The Greenwich Hour Angle of a body is the angular distance   measured westward from the Greenwich celestial meridian to the upper branch   of the body’s hour circle. GHA ranges from 0 to 360 degrees, while longitude   is measured 180 degrees both east and west from the Greenwich meridian. A GHA of 0 to 180   degrees will correspond with a west longitude subpoint, while a GHA of 180 to   360 will correspond with a east longitude subpoint. For example, a GHA of 200   degrees would correspond with a 160 degrees east longitude subpoint (360   degrees minus GHA.) Of course, we all know that the 0 and 180-degree meridians   of longitude are part of the same great circle on the Earth and are also   called the Greenwich   meridian and the International Date Line (IDL). In actuality, the IDL zigzags   to avoid populated islands; but for the purposes of celestial navigation, the IDL and the 180-degree meridian are the same.

The Nautical Almanac lists the GHA and declination of the   sun, moon, four planets, and Aries. The first point of Aries, more   commonly referred to as Aries, is the vernal equinox or first day of Spring.   Aries is established as a point on the celestial equator and is used as the   reference point to calculate the GHA of the 57 navigational stars. The GHA of   Aries is used to save space. Just imagine how thick the Nautical Almanac would   be if it also listed the GHA for each individual star for every hour of every   day throughout the year.

So how do we calculate the GHA of a star from the GHA of Aries?   It’s very simple, as another hour circle called the Sidereal Hour Angle   (SHA) is used along with the GHA of Aries to find the GHA of a particular   star. As you may have already guessed, the SHA of a star is the angular   measurement from the GHA of Aries to the hour circle of the star. By adding   the SHA of the star to that of the GHA of Aries, we arrive at the GHA of the   star. For each day in the Nautical Almanac, the SHA and declination   for the 57 stars are listed along with the GHA of Aries for each hour of that   day. A special table is used for the minutes and seconds after the whole hour   for an additive value to the hourly GHA.

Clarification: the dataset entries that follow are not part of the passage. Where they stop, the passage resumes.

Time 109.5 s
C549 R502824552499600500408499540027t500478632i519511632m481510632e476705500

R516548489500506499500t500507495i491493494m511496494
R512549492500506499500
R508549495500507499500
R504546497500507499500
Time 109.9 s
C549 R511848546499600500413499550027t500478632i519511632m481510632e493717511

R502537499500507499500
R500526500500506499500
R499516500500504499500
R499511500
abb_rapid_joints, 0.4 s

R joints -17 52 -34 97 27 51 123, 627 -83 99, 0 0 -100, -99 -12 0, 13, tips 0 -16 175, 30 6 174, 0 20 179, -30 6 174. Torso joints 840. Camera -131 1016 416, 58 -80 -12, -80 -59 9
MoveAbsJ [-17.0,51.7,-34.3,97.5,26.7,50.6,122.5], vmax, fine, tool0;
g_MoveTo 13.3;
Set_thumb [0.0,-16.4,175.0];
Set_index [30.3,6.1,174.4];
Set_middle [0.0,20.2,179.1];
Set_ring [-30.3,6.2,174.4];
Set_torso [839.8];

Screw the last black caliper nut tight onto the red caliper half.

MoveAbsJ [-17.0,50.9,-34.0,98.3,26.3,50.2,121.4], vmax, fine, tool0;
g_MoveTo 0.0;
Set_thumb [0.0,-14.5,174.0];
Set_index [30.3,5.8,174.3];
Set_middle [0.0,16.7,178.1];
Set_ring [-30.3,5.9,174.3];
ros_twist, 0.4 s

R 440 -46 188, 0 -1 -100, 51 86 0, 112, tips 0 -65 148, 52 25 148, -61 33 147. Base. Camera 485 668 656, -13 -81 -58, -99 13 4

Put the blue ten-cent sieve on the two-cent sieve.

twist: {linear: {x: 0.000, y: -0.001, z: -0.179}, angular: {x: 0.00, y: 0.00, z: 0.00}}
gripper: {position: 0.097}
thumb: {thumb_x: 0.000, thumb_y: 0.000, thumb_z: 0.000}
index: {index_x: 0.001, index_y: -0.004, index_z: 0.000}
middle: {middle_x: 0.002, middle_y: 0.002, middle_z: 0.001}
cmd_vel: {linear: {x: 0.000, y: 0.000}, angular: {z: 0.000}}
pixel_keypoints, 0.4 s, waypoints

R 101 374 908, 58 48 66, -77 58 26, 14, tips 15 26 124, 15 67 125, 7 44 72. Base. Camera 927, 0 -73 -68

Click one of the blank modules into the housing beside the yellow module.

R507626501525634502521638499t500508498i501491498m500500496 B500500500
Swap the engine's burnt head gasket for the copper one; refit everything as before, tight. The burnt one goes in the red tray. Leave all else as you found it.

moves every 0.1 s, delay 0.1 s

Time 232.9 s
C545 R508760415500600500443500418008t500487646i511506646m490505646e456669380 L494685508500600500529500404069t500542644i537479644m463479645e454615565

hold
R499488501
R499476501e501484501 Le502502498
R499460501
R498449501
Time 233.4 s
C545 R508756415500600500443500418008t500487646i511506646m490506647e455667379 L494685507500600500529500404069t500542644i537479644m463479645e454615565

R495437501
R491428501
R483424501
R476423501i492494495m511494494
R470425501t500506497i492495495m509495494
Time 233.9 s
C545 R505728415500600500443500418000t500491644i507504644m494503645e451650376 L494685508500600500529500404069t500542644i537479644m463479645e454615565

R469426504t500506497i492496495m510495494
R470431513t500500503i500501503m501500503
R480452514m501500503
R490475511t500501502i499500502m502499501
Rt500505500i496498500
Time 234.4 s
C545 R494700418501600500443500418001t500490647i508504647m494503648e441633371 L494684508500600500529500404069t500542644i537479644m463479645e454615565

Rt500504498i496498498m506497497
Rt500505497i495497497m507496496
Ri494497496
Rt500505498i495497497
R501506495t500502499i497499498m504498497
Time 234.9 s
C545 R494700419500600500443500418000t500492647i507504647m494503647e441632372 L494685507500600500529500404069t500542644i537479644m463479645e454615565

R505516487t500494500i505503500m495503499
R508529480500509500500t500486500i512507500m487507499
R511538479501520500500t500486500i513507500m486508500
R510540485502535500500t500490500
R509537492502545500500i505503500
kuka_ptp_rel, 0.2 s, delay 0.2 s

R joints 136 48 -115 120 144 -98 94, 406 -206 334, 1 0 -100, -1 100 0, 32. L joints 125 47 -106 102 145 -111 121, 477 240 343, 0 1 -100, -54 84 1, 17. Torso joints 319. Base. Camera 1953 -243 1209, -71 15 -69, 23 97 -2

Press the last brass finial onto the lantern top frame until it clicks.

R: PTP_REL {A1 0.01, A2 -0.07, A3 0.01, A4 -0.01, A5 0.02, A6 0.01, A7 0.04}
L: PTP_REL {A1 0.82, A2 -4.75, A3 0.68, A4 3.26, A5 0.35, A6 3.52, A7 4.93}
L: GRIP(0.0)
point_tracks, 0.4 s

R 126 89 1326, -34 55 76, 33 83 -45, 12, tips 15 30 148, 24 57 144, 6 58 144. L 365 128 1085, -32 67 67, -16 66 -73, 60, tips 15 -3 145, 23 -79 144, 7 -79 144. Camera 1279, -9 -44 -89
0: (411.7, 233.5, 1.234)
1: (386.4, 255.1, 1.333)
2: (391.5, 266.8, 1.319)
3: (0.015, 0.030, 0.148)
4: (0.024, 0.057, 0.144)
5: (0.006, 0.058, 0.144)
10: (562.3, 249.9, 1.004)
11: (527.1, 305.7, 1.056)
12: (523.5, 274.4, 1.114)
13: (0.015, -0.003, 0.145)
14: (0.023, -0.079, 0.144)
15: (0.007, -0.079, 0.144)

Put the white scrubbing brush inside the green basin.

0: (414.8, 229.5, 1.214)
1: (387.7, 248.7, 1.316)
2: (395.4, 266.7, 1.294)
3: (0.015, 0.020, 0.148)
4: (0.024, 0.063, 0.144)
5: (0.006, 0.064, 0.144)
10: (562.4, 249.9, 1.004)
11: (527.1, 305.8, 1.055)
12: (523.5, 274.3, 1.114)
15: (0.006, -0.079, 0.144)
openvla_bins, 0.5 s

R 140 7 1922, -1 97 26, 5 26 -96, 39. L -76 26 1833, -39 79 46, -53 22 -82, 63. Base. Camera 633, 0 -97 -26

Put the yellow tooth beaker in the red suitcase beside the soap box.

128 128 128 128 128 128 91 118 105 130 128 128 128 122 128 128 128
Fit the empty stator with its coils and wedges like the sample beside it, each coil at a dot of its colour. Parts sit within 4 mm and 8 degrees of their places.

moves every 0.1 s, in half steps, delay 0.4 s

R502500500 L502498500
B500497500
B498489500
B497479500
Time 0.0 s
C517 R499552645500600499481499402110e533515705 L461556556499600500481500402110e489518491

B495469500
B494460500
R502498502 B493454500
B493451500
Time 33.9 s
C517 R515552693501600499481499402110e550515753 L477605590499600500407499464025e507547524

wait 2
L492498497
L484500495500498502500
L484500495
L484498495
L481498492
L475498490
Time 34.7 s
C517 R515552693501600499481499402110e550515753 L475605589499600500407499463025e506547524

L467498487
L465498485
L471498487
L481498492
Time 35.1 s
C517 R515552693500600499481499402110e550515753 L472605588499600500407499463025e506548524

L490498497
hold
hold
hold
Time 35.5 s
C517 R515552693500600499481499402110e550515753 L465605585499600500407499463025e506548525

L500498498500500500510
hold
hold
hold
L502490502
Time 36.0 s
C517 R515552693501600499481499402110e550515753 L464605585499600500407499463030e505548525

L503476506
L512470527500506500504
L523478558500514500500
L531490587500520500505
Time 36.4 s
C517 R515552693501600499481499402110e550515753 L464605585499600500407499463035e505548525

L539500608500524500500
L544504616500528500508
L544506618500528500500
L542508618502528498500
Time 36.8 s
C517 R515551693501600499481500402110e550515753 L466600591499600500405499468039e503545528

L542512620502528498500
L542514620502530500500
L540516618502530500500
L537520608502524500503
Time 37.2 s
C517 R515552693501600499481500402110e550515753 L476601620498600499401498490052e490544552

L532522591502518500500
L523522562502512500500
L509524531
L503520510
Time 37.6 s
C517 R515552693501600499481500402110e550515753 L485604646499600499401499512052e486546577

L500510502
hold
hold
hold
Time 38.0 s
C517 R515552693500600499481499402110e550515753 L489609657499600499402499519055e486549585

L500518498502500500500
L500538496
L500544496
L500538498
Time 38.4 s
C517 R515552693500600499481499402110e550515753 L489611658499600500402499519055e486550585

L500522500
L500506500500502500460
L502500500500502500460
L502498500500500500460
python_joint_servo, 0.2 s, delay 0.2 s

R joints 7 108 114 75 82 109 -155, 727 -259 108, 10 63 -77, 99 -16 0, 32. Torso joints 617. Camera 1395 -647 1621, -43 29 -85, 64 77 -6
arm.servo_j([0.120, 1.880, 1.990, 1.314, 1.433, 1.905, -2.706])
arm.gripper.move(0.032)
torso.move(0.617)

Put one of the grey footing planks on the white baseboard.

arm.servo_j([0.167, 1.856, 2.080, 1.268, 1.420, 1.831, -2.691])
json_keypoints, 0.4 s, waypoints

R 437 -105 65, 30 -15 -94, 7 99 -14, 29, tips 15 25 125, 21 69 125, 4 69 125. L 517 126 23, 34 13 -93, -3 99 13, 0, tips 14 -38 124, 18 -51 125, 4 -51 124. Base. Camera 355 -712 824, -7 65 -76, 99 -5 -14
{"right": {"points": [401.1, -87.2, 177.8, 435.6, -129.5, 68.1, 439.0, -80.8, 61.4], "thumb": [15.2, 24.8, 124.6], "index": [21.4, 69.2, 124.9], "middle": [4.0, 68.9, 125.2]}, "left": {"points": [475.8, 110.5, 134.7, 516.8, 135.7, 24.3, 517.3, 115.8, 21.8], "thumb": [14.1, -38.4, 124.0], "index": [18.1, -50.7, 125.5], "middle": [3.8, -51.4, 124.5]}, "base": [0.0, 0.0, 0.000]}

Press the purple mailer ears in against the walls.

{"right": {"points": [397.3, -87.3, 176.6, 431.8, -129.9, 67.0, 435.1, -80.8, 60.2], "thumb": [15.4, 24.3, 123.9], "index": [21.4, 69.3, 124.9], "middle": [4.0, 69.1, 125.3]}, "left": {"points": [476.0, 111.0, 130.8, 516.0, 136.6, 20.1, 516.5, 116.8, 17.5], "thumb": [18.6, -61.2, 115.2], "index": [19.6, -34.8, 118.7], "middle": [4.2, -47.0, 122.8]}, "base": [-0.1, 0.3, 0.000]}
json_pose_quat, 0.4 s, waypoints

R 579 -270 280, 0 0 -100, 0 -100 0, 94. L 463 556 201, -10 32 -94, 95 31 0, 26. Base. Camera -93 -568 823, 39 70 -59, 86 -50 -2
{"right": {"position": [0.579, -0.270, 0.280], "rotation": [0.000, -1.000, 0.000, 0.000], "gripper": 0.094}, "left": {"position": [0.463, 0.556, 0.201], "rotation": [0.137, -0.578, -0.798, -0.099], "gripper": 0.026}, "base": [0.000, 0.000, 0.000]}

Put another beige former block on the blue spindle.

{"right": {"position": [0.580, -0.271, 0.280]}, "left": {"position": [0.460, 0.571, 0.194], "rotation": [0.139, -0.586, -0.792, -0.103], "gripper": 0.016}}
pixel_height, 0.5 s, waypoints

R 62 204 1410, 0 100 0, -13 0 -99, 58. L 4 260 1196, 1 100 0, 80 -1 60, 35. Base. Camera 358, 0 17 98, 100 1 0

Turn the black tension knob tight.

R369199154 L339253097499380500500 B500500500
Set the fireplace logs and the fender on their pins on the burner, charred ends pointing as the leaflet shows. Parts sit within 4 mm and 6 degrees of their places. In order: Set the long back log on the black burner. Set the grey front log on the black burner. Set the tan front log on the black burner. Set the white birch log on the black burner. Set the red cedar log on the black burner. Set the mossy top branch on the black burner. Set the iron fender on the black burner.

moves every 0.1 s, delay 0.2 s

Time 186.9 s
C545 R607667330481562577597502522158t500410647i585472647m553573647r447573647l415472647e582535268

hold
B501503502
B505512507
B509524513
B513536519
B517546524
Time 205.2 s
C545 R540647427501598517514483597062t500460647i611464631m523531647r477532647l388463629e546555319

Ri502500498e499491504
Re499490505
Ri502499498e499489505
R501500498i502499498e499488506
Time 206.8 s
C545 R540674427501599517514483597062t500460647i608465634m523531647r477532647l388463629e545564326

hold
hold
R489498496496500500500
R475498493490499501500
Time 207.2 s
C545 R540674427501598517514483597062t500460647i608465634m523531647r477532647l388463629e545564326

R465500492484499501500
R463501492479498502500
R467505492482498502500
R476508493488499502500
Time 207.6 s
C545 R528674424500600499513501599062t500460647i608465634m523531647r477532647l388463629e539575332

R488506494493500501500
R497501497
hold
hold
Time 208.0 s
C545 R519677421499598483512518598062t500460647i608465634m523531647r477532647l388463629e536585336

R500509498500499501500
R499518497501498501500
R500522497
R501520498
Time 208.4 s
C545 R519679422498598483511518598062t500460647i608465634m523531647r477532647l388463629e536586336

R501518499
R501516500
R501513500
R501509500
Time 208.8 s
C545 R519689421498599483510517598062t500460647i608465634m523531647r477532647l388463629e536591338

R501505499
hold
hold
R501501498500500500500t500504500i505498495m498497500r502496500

There is one more important hour angle we need to know and that   one is called Local Hour Angle (LHA.) LHA is the angular displacement   measured from the observer’s celestial meridian clockwise to the hour circle   of the body. LHA is computed by applying longitude to the GHA of the body. In   the Western Hemisphere, LHA = GHA minus   West. longitude and in the Eastern Hemisphere, LHA = GHA plus East longitude.

Now that we have positioned the celestial body and the   observer’s zenith on the celestial sphere, the only remaining concepts left   to explain are the celestial horizon and the horizon system of coordinates.   This will be left until the next time, as it is almost as lengthy an   explanation as what we have just been through.

I’d encourage you to study these concepts and become familiar   with them so the next installation can build on these.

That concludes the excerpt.